Tuesday, March 4, 2014

Dana Lyn

photo by Michael Weintrob
 photo by Michael Weintrob

Brooklyn-based violinist, pianist and composer Dana Lyn is a musician of diverse accomplishment – but her creativity is restless, questing. She has enjoyed a niche as a go-to instrumentalist for top artists in genres from traditional folk to indie-rock.




This includes singer-songwriter Loudon Wainwright III hiring her to lace the old-time country of his Grammy Award-winning 2009 album High, Wide and Handsome: The Charlie Poole Project, as well as the Irish-American supergroup Cherish the Ladies having her play and provide arrangements for their PBS special and live CD/DVD An Irish Homecoming.



Lyn has appeared on Saturday Night Live and the Conan O’Brien Show, while bands from the Walkmen to Florence & the Machine have tapped her for recordings and concerts. But Lyn has a constant drive to experiment, whether it’s with music in the theater and the concert hall or her own recording projects. She was a key contributor to Ethan Hawke’s off-Broadway production of Clive – see her accompanying Hawke singing in character for this New York Times video.



The edgy classical quartet Brooklyn Rider commissioned Lyn to compose Maintenance Music, a work to be included on their forthcoming album A Brooklyn Almanac. She is collaborating with actor-writer Vincent D’Onofrio on a recording for 2014 in which she sets his spoken-word journal “oddities” to music. Then there’s her second solo album – Aqualude, an instrumental story of the sea that’s as playful as it is tuneful – which Ropeadope Records will release on Oct. 15, 2013.
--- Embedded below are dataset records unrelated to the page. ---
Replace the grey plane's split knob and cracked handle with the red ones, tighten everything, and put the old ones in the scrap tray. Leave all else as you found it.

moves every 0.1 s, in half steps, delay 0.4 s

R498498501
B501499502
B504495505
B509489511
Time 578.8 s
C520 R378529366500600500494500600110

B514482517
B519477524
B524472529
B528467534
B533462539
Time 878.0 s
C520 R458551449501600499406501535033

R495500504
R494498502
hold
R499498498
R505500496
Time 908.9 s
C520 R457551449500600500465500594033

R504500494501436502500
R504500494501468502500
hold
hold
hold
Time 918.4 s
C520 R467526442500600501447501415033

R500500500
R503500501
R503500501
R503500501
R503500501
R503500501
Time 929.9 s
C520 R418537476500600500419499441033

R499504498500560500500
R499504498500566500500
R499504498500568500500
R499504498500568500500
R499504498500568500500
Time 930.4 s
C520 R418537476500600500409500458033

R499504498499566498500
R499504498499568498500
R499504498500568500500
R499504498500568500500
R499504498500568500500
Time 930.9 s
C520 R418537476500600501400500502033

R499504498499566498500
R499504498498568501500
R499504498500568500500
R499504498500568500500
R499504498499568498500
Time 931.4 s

Aqualude sees Lyn joined by several fellow Brooklyn musicians, including guitarist Jonathan Goldberger (of folk-jazz trio Surface to Air), multi-genre cellist Clara Kennedy and jazzers clarinetist Mike McGinnis and drummer Vinnie Sperrazza – a quintet that Lyn has led at such hip New York venues as Barbes and iBeam. The album echoes with strains of neo-folk, avant-rock and contemporary classical (listen here), but the music also works as a soundtrack to a folk-like narrative that Lyn has written, one that incorporates her extra-musical fascination with the marine world and its inhabitants.